Large woody trunks, carbonised or silicified, and showing wood-cells with hexagonal areoles having oval pores inscribed in them, occur abundantly in some beds of the Middle Erian of America, and constitute the most common kind of fossil wood all the way to the Trias. They have in the older formations, generally, several rows of pores on each fibre, and medullary rays composed of two or more series of cells, but become more simple in these respects in the Permian and Triassic series. The names Araucarites and Araucarioxylon are perhaps objectionable, inasmuch as they suppose affinities to Araucaria which may not exist. Unger’s name, which is non-committal, is therefore, I think, to be preferred. In my “Acadian Geology,” and in my “Report on the Geology of Prince Edward Island,” I have given reasons for believing that the foliage of some at least of these trees was that known as Walchia, and that they may have borne nutlets in the manner of Taxine trees (Trigonocarpum, &c). Grand d’Eury has recently suggested that some of them may have belonged to Cordaites, or to plants included in that somewhat varied and probably artificial group.
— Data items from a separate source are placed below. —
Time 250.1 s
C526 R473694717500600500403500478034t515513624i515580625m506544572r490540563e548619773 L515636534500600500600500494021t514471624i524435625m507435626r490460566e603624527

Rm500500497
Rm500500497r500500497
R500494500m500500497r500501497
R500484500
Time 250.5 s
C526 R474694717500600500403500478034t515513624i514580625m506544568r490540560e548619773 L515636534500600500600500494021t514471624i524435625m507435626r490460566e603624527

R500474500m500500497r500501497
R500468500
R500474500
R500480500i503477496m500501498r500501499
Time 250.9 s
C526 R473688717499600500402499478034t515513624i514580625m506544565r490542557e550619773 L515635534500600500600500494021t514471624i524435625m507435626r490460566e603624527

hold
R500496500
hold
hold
The earliest discovery of trees of this kind in the Erian of America was that of Matthew and Hartt, who found large trunks, which I afterwards described as Dadoxylon Ouangondianum, in the Erian sandstone of St. John, New Brunswick, hence named by those geologists the “Dadoxylon sandstone.” A little later, similar wood was found by Prof. Hall and Prof. Newberry in the Hamilton group of New York and Ohio, and the allied wood of the genus Ormoxylon was obtained by Prof. Hall in the Portage group of the former State. These woods proved to be specifically distinct from that of St. John, and were named by me D. Halli, D. Newberryi, and Ormoxylon Erianum. The three species of Dadoxylon agreed in having composite medullary rays, and would thus belong to the group Palæoxylon of Brongniart. In the case of Ormoxylon this character could not be very distinctly ascertained, but the medullary rays appeared to be simple.
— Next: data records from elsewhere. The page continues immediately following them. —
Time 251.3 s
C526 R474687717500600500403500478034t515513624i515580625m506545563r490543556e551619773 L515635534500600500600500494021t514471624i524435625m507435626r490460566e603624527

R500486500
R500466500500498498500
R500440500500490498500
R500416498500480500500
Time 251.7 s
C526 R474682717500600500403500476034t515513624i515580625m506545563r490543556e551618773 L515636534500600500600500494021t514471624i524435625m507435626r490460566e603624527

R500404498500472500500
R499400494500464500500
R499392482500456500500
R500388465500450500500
I am indebted to Prof. J. M. Clarke, of Amherst College, Massachusetts, for some well-preserved specimens of another species from the Genesee shale of Canandaigua, New York. They show small steins or branches, with a cellular pith surrounded with wood of coniferous type, showing two to three rows of slit-formed, bordered pores in hexagonal borders. The medullary sheath consists of pseudo-scalariform and reticulated fibres; but the most remarkable feature of this wood is the structure of the medullary rays, which are very frequent, but short and simple, sometimes having as few as four cells superimposed. This is a character not before observed in coniferous trees of so great age, and allies this Middle Erian form with some Carboniferous woods which have been supposed to belong to Cordaites or Sigillaria. In any case this structure is new, and I have named the species Dadoxylon Clarkii, after its discoverer. The specimens occur, according to Prof. Clarke, in a calcareous layer which is filled with the minute shells of Styliola fissurella of Hall, believed to be a Pteropod; and containing also shells of Goniatites and Gyroceras. The stems found are only a few inches in diameter, but may be branches of larger trees.
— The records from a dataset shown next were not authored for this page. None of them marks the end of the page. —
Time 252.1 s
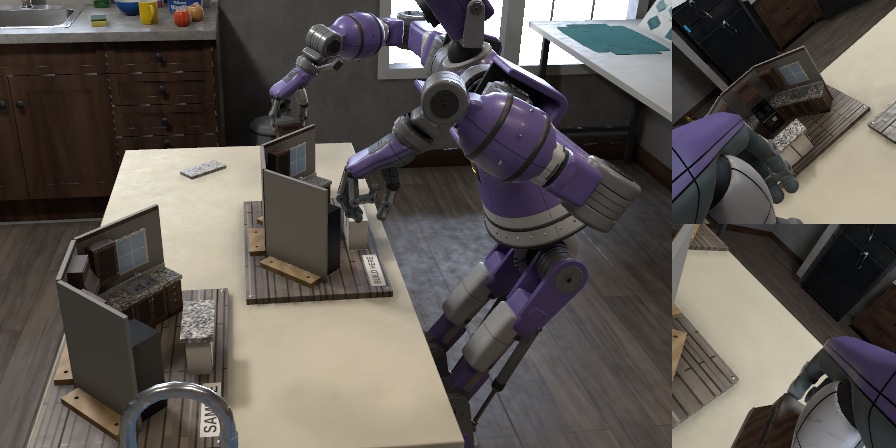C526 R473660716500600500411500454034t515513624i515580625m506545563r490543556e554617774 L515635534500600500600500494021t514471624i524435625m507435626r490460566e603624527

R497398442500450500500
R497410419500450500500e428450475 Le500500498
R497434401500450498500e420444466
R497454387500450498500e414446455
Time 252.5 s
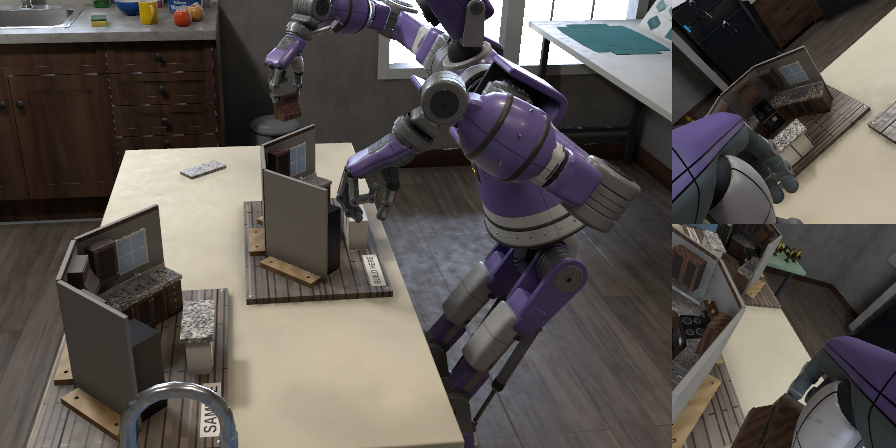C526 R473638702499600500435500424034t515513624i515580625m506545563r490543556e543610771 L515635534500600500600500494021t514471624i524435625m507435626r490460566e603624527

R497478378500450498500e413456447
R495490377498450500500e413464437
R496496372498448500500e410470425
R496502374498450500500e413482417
It thus appears that we already know five species of Coniferous trees of the genus Dadoxylon in the Middle Erian of America, an interesting confirmation of the facts otherwise known as to the great richness and variety of this ancient flora. The late Prof. Goeppert informed me that he had recognised similar wood in the Devonian of Germany, and there can be no doubt that the fossil wood discovered by Hugh Miller in the Old Red Sandstone of Scotland, and described by Salter and McNab, is of similar character, and probably belongs to the genus Dadoxylon. Thus this type of Coniferous tree seems to have been as well established and differentiated into species in the Middle Devonian as in the succeeding Carboniferous.

I may here refer to the fact that the lower limit of the trees of this group coincides, in America, with the upper limit of those problematical trees which in the previous chapter I have named Protogens (Nematophyton, Celluloxlyon,[BM] Nematoxylon[BN]), though Aporoxylon of Unger extends, in Thuringia, up to the Upper Devonian (Cypridina schists).

[BM] “Journal of the Geological Society,” May, 1881.

[BN] Ibid., vol. xix, 1863.

V.—Scottish Devonian Plants of Hugh Miller and others.
(Edinburgh Geological Society, 1877.)

Previously to the appearance of my descriptions of Devonian plants from North America, Hugh Miller had described forms from the Devonian of Scotland, similar to those for which I proposed the generic name Psilophyton; and I referred to these in this connection in my earliest description of that genus.[BO] He had also recognised what seemed to be plants allied to Lycopods and Conifers. Mr. Peach and Mr. Duncan had made additional discoveries of this kind, and Sir J. Hooker and Mr. Salter had described some of these remains. More recently Messrs. Peach, Carruthers, and McNab have worked in this field, and still later[BP] Messrs. Jack and Etheridge have summed up the facts and have added some that are new.